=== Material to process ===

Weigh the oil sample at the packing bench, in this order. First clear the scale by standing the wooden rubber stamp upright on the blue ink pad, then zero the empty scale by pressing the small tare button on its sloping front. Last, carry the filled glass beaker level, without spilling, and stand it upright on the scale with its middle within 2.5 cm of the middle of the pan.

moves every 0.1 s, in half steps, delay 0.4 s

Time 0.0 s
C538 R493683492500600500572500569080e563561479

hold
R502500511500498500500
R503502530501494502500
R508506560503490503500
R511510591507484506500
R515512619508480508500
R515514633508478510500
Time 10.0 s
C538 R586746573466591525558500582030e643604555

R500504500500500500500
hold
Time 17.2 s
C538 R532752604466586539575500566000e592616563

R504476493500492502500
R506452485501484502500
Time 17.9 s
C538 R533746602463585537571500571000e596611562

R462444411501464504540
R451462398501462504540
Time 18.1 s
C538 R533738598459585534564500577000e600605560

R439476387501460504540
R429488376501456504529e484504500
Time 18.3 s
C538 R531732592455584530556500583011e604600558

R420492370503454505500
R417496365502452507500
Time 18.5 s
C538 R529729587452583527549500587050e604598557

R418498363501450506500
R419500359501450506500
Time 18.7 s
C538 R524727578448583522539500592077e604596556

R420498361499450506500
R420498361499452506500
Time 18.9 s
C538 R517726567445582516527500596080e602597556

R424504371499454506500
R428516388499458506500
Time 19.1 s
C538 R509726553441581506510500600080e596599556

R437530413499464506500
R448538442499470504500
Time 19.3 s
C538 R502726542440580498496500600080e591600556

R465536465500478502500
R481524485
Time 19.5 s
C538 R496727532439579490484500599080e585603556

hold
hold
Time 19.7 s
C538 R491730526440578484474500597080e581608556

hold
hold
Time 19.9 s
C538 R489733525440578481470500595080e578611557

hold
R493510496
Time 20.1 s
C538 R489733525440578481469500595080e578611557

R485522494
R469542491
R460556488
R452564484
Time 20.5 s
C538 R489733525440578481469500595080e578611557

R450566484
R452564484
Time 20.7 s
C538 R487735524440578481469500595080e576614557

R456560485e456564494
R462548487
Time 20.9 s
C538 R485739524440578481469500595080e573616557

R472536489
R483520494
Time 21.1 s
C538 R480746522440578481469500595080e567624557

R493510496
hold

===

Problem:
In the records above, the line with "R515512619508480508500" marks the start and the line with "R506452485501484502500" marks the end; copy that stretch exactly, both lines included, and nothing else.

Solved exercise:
R515512619508480508500
R515514633508478510500
Time 10.0 s
C538 R586746573466591525558500582030e643604555

R500504500500500500500
hold
Time 17.2 s
C538 R532752604466586539575500566000e592616563

R504476493500492502500
R506452485501484502500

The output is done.